In order for plants to grow, they absorb water and nutrients through their roots. In doing so, they rely on tiny helpers: bacteria and fungi in particular are found in a thin layer around the roots. These microbes also ward off organisms that are harmful to the plant, just as the "microbiome" in the human gut helps determine whether we fall ill or stay healthy.
An international research team led by the University of Bonn and with the participation of the IPK Leibniz Institute has now demonstrated on maize plants that the genetic make-up of the host plant has a significant influence on the composition of the root microbes. "It was shown that the root microbiome is strongly dependent on stress conditions such as nutrient or water deficiency," says Dr. Yong Jiang, one of the first authors of the study and a scientist in IPK's research group "Quantitative Genetics".
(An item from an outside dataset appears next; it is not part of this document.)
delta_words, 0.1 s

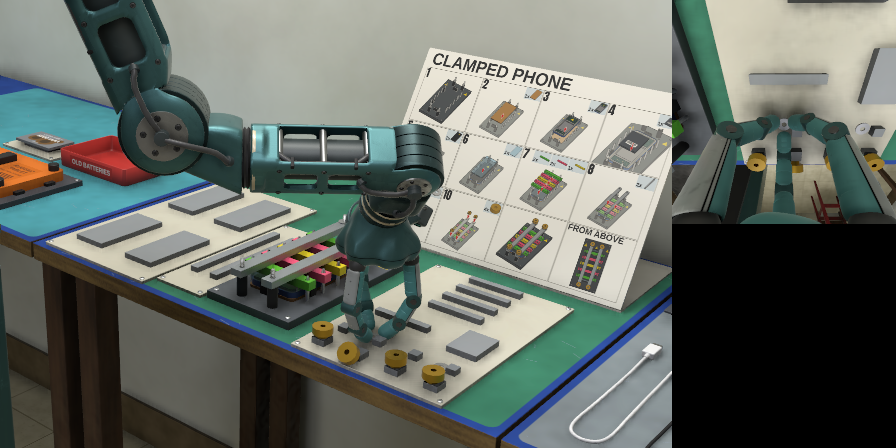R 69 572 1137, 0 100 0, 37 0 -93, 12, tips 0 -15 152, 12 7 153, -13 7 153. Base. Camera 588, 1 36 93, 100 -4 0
The genetic make-up of different maize varieties varies greatly. Regional varieties are adapted to very different environmental conditions, depending on whether they are grown in the cooler highlands or warmer lowlands of South America. "The centuries-long selection of maize varieties adapted to the local climate led to very different genotypes, which we were able to use for the study," says Dr. Peng Yu, head of the junior research group "Functional Root Biology" at the University of Bonn.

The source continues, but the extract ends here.